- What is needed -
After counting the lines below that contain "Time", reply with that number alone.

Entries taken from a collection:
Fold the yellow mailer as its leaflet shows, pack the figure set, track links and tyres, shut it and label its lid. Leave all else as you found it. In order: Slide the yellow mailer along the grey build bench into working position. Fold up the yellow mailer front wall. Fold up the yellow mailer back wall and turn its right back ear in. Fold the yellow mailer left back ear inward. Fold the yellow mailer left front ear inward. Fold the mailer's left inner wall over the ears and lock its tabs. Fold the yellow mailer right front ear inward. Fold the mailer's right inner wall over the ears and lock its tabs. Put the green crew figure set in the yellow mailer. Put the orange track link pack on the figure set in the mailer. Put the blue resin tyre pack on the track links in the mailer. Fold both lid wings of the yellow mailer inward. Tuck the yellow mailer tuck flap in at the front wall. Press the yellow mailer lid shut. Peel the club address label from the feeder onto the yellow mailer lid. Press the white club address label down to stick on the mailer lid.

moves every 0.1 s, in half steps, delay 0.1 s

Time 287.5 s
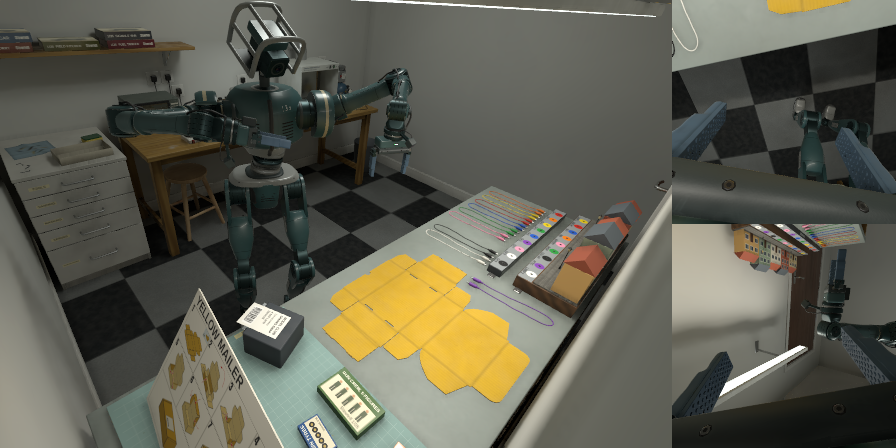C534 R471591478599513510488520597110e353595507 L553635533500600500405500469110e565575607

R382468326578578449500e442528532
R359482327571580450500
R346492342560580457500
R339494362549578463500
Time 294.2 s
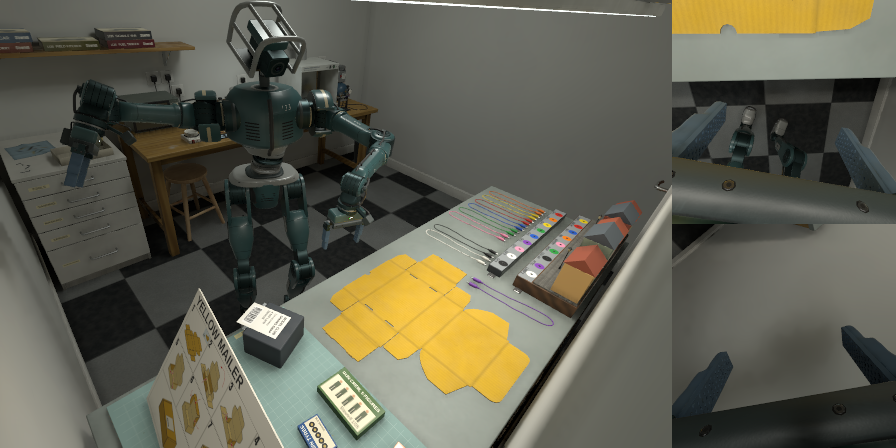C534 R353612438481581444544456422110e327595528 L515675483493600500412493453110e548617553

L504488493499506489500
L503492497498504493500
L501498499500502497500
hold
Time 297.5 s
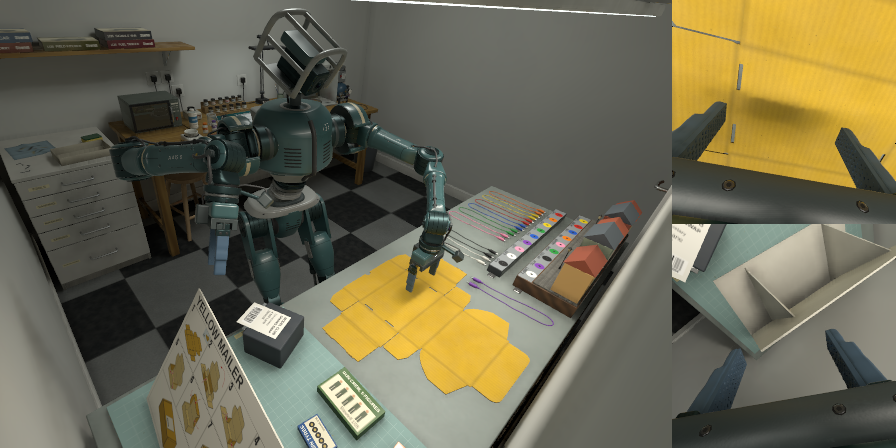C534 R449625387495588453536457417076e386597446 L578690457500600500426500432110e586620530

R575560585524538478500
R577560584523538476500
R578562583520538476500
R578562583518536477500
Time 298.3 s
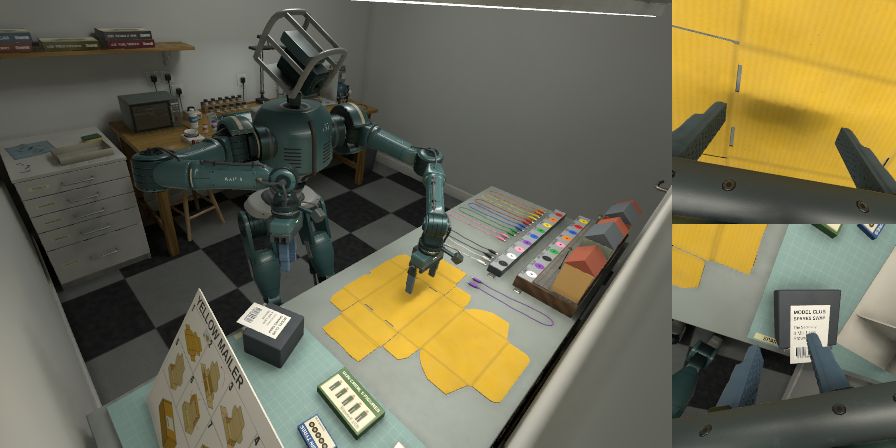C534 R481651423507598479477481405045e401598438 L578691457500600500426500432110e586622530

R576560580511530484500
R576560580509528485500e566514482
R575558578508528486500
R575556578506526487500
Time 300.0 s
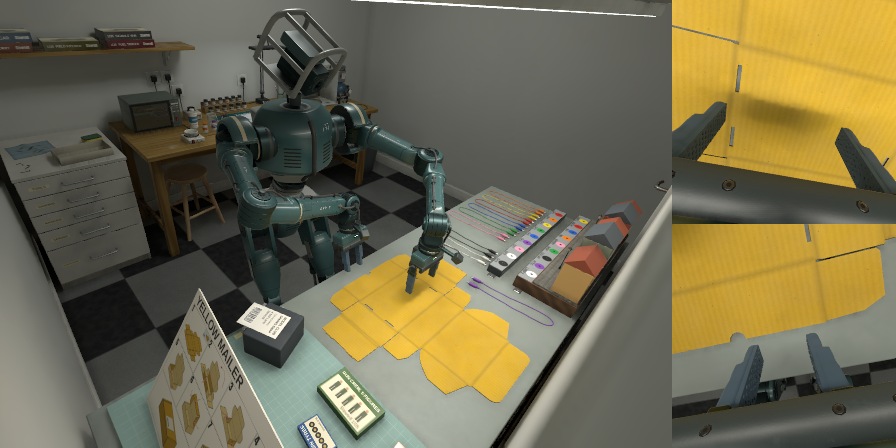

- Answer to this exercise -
5